Izuku enmudece. Suelta otra risita, ahora sí de felicidad. Imagina que la vida ha de estar recompensándole con Katsuki por todo lo malo que le ha hecho pasar. Da un paso adelante. Otro más. Desenlaza sus manos con nerviosismo. El corazón empieza a latirle por encima de la ropa y Katsuki le observa curioso sin comprender exactamente que sucede.
Otra risita.
Izuku se empina. Las manos en la nuca de Katsuki aniquilan el espacio entre ellos. Sus labios rozan y solo entonces, Katsuki es consciente de que se trata de un beso.
Su primer beso.
Y es con la persona indicada.
...
Nota de la autora:
Siete semanas de cuarentena y una maratón de Chernobyl tenían que afectarme de alguna forma.

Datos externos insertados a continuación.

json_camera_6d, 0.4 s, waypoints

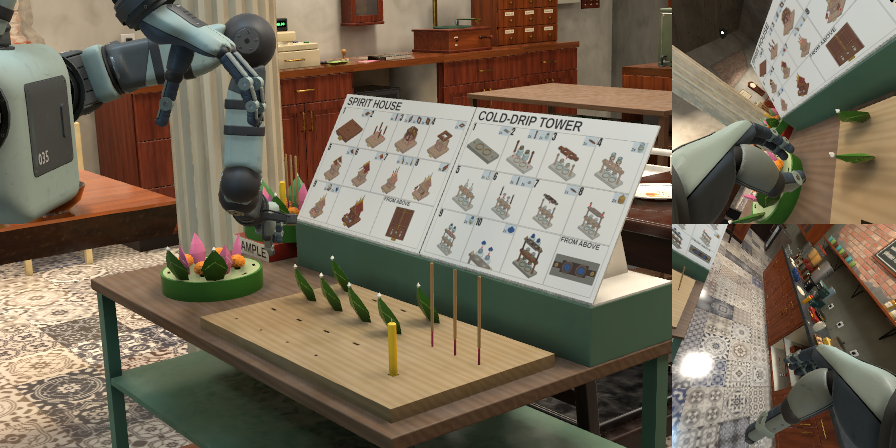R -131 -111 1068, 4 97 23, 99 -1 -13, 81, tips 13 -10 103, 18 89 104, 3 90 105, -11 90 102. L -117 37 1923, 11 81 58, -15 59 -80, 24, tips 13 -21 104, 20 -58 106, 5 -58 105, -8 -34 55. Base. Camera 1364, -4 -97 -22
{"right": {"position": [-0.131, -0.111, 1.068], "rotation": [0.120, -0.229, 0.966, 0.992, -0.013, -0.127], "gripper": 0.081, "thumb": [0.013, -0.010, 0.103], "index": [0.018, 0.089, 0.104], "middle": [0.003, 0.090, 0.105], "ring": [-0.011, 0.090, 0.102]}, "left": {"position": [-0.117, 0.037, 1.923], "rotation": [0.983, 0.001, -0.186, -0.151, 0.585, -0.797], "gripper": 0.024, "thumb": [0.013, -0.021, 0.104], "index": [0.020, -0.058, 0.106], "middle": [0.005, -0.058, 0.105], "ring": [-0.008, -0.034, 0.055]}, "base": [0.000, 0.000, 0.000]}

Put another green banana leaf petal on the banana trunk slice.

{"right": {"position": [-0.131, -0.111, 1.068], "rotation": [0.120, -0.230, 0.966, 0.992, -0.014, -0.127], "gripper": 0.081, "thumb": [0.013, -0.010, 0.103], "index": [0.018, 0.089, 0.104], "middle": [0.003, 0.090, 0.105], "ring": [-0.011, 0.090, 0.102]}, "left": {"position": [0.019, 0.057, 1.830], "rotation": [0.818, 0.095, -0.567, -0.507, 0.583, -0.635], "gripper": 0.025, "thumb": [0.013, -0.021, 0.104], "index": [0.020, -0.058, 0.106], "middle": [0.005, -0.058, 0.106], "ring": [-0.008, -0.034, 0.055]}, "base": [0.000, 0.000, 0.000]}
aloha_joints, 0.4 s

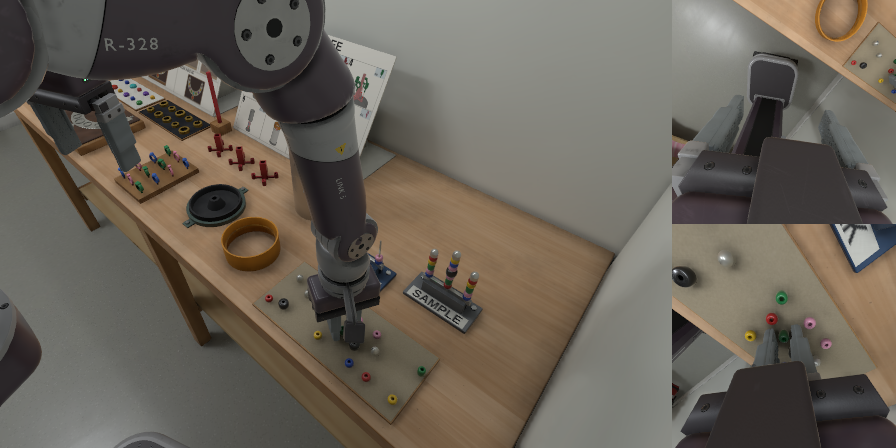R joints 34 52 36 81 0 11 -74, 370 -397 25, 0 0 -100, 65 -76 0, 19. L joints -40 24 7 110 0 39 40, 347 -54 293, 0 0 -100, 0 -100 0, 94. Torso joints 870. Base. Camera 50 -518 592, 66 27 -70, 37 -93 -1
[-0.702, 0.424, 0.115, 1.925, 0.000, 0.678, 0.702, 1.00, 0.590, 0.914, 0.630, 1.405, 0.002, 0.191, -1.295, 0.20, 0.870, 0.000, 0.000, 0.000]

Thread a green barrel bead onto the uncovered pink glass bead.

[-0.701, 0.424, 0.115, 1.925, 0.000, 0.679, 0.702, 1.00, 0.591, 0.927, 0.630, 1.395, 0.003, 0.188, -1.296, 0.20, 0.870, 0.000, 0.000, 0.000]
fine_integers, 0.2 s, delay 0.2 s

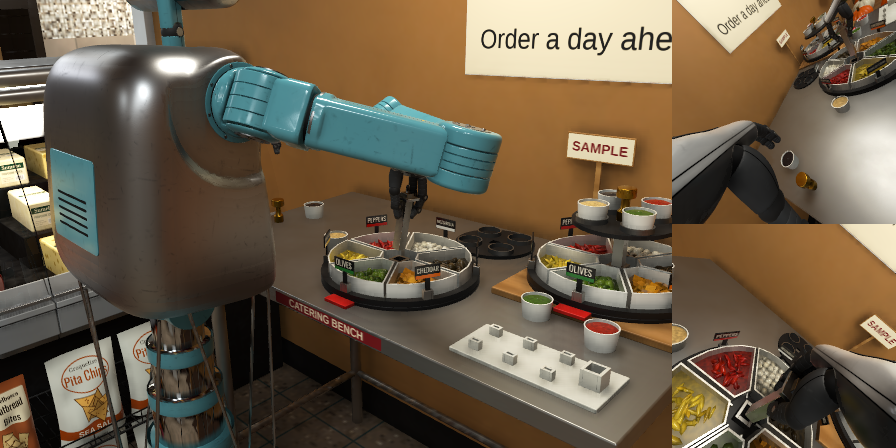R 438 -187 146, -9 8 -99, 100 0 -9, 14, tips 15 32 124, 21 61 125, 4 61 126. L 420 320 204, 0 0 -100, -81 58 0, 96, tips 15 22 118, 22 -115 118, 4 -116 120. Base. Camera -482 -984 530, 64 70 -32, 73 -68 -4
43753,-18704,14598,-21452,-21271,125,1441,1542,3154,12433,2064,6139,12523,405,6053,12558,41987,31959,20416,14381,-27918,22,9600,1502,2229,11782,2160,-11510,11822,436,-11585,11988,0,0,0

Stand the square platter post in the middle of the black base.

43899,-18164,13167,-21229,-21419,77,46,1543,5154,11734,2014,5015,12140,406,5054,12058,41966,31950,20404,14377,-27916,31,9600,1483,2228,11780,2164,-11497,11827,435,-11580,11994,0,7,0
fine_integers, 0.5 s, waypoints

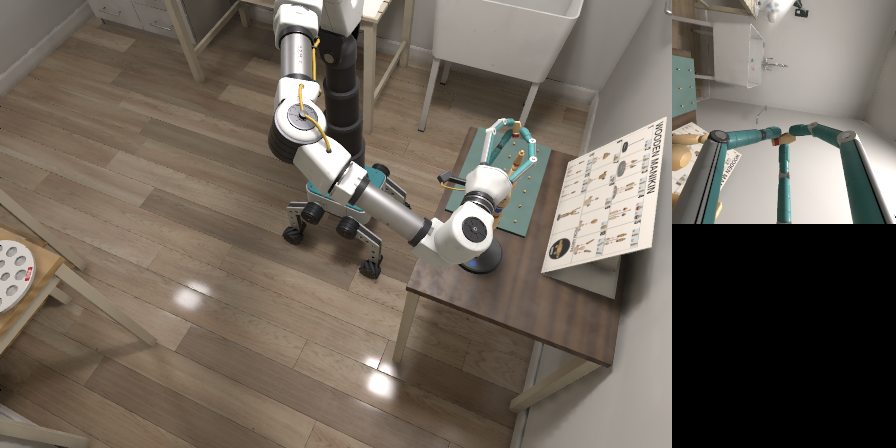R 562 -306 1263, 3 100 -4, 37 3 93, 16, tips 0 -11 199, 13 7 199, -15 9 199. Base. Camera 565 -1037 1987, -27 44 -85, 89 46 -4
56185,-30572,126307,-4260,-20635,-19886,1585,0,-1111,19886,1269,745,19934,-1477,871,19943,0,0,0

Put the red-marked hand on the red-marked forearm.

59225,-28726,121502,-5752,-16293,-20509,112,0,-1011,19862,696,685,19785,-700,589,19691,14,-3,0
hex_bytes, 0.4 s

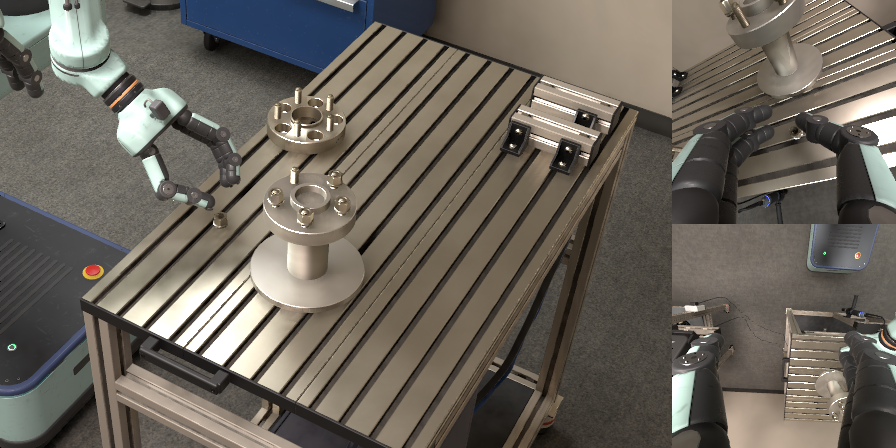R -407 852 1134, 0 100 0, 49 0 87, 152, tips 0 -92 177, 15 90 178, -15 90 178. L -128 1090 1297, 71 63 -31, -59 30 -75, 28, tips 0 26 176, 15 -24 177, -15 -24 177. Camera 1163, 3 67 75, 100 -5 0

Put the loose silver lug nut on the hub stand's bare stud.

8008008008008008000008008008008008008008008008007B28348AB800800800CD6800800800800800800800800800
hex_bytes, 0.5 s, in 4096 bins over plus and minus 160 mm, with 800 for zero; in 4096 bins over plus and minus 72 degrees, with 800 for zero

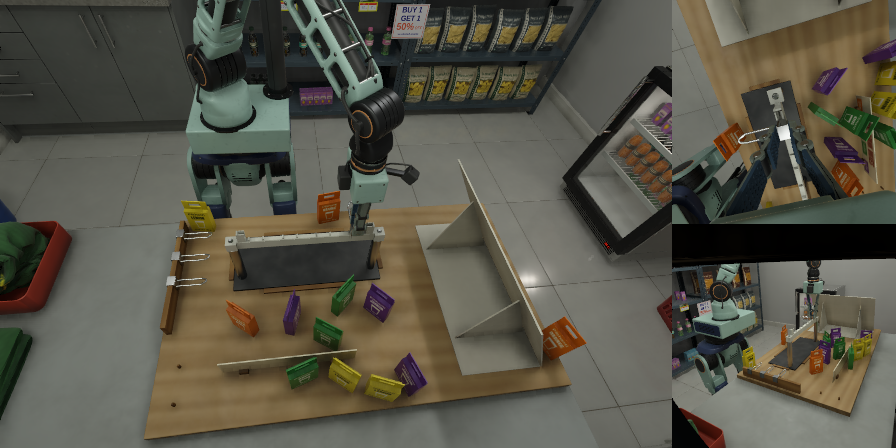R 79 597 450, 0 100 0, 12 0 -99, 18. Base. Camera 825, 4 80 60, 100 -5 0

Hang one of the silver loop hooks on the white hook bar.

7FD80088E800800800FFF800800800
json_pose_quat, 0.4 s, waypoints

No sé cómo rayos haré para actualizar dos historias a la vez, pero moría por escribir un KatsuDeku en el que hubiera amor. Así que este lo tendrá por toneladas (o lo que yo considero toneladas jajaja).
Wow, no puedo creer que este capítulo tenga 33 páginas en word. Menos aún, que lo escribí más rápido que el ultimo de Consecuencias.

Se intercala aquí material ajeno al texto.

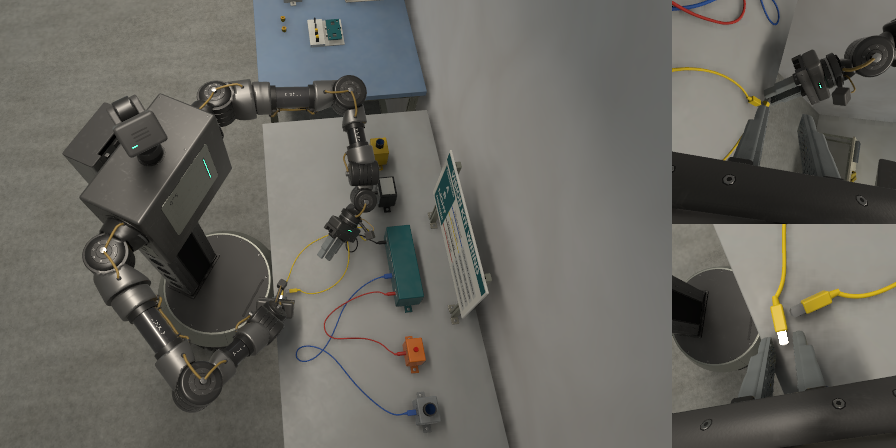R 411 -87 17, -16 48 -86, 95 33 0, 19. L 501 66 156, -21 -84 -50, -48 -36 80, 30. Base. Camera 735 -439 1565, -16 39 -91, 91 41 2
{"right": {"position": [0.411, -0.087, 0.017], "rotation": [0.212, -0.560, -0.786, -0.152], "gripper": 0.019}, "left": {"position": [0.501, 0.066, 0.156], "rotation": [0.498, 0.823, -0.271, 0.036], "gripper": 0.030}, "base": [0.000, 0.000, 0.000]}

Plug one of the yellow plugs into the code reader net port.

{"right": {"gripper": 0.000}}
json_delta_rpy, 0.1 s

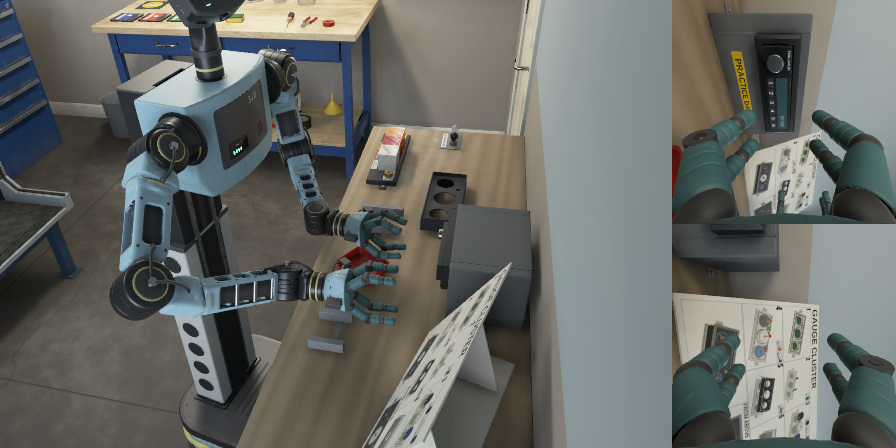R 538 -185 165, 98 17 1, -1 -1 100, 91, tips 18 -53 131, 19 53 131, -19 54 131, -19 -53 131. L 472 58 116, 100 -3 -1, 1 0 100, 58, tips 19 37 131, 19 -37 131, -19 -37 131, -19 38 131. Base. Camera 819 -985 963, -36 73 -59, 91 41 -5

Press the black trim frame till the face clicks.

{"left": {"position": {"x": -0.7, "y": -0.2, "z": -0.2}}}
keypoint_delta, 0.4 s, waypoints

Esta parte es básicamente las primeras interacciones entre Katsuki e Izuku. Van a entrar más personajes más adelante, cuando la cosa se ponga movida.
Hasta entonces, disfrutemos la paz.
Cositas extras, por si alguien ya ha leído mis historias antes y sabe que amo el omegaverse, mis historias se encuentran unidas entre sí por una continua evolución en la sociedad. La siguiente, es la línea que he planteado entre ellas.
Confinamiento - X - Erase una vez - Consecuencias - X
Las X marcan historias que aún están en proceso de asentar bien la trama. Siendo la última, la única que va a dar un verdadero giro en los papeles que han mantenido hasta ahora los personajes.